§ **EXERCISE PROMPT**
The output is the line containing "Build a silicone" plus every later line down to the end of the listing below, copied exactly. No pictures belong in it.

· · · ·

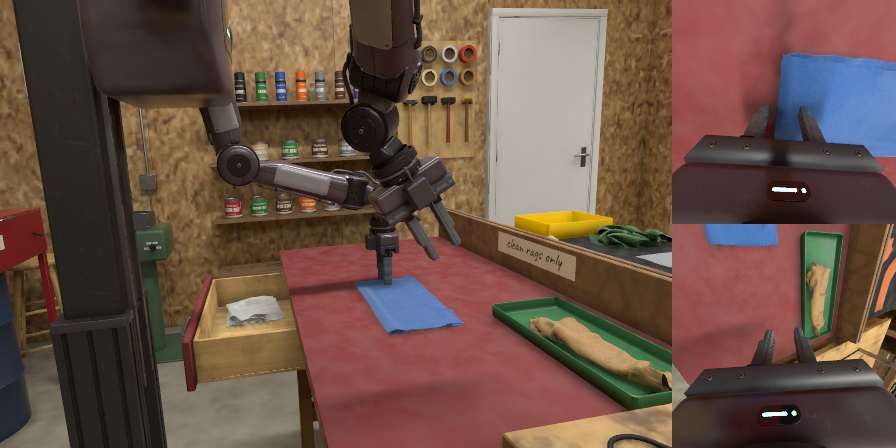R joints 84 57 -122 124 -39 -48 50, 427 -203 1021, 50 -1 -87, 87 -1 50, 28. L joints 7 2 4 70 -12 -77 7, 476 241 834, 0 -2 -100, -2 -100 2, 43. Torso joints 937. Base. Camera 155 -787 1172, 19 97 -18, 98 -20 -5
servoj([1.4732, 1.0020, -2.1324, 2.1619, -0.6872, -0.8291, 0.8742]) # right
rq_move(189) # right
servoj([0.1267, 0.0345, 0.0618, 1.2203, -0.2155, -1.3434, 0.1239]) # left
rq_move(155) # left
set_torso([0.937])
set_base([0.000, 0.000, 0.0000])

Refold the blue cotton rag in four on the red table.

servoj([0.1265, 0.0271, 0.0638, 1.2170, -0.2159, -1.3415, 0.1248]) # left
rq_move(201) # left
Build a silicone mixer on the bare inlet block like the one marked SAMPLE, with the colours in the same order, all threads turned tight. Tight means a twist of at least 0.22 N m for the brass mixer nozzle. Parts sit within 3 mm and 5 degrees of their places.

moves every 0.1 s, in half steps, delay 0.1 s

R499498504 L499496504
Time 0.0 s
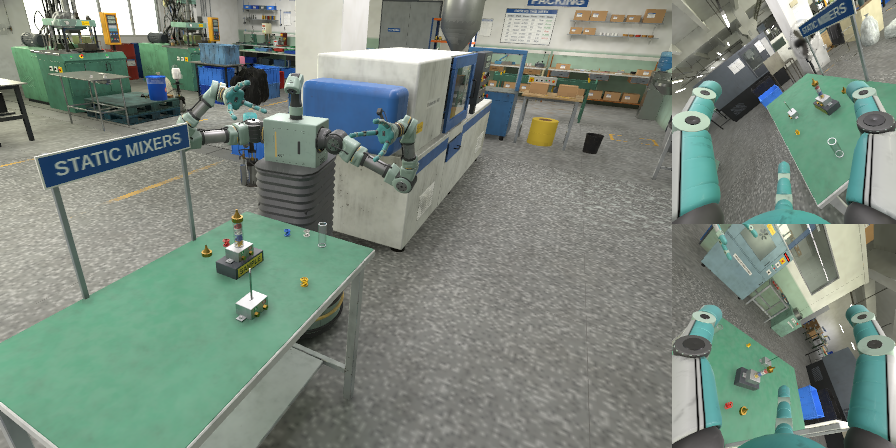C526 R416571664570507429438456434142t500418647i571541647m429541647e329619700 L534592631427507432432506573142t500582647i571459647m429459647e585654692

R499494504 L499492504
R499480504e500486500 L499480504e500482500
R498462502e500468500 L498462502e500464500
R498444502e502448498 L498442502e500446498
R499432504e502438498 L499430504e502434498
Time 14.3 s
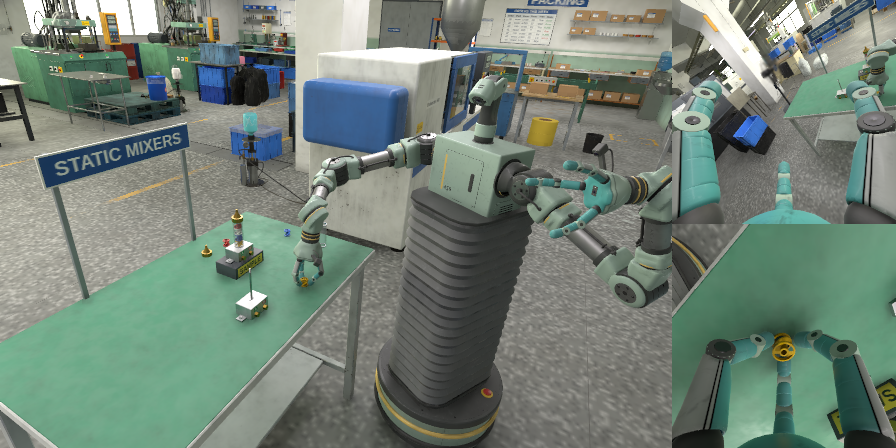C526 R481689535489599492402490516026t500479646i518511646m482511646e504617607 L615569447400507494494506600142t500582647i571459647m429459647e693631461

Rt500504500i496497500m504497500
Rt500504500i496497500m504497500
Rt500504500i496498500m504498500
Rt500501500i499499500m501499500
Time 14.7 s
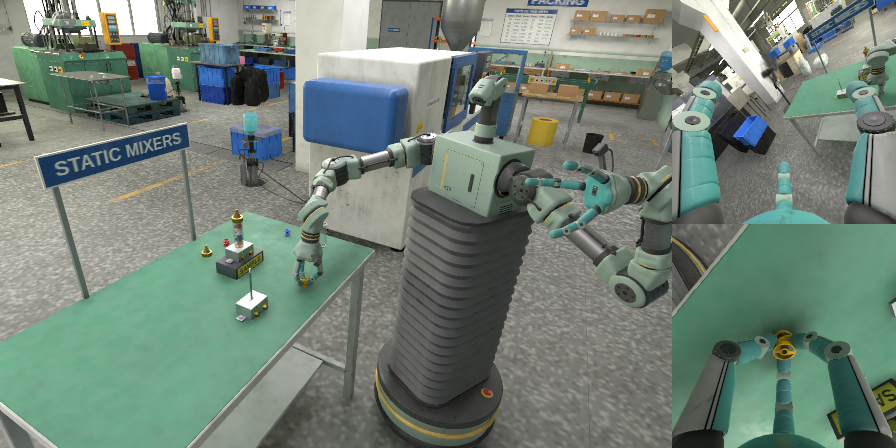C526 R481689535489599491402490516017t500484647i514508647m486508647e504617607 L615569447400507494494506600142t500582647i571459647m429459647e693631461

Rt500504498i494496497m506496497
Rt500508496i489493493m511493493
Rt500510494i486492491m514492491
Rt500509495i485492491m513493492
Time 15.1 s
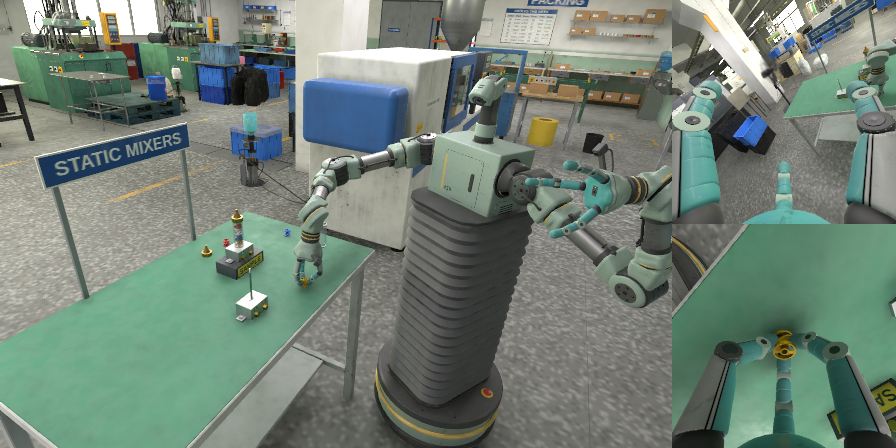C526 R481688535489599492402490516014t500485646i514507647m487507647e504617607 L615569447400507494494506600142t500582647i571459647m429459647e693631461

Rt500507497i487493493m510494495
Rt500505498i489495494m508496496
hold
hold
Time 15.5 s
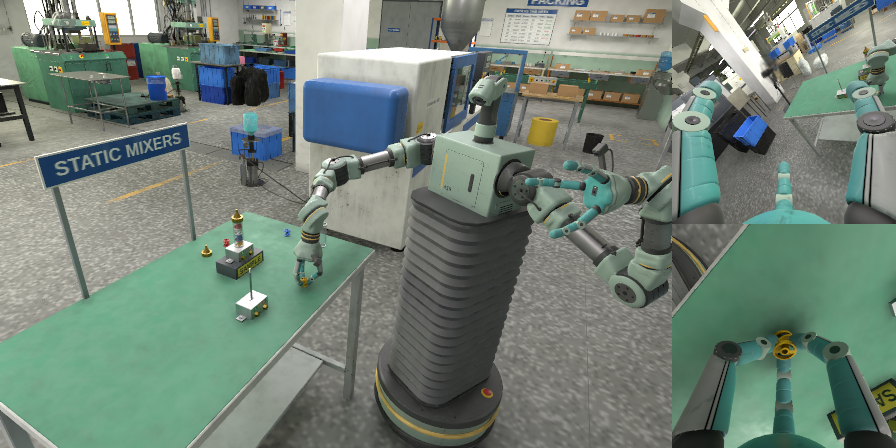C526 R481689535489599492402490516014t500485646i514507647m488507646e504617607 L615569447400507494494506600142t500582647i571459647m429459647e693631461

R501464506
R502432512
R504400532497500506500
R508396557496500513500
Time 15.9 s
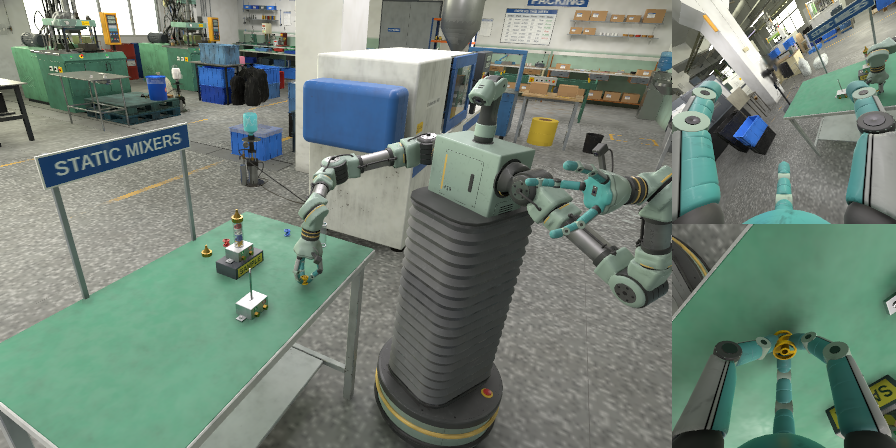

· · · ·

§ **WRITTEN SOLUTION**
Build a silicone mixer on the bare inlet block like the one marked SAMPLE, with the colours in the same order, all threads turned tight. Tight means a twist of at least 0.22 N m for the brass mixer nozzle. Parts sit within 3 mm and 5 degrees of their places.

moves every 0.1 s, in half steps, delay 0.1 s

R499498504 L499496504
Time 0.0 s
C526 R416571664570507429438456434142t500418647i571541647m429541647e329619700 L534592631427507432432506573142t500582647i571459647m429459647e585654692

R499494504 L499492504
R499480504e500486500 L499480504e500482500
R498462502e500468500 L498462502e500464500
R498444502e502448498 L498442502e500446498
R499432504e502438498 L499430504e502434498
Time 14.3 s
C526 R481689535489599492402490516026t500479646i518511646m482511646e504617607 L615569447400507494494506600142t500582647i571459647m429459647e693631461

Rt500504500i496497500m504497500
Rt500504500i496497500m504497500
Rt500504500i496498500m504498500
Rt500501500i499499500m501499500
Time 14.7 s
C526 R481689535489599491402490516017t500484647i514508647m486508647e504617607 L615569447400507494494506600142t500582647i571459647m429459647e693631461

Rt500504498i494496497m506496497
Rt500508496i489493493m511493493
Rt500510494i486492491m514492491
Rt500509495i485492491m513493492
Time 15.1 s
C526 R481688535489599492402490516014t500485646i514507647m487507647e504617607 L615569447400507494494506600142t500582647i571459647m429459647e693631461

Rt500507497i487493493m510494495
Rt500505498i489495494m508496496
hold
hold
Time 15.5 s
C526 R481689535489599492402490516014t500485646i514507647m488507646e504617607 L615569447400507494494506600142t500582647i571459647m429459647e693631461

R501464506
R502432512
R504400532497500506500
R508396557496500513500
Time 15.9 s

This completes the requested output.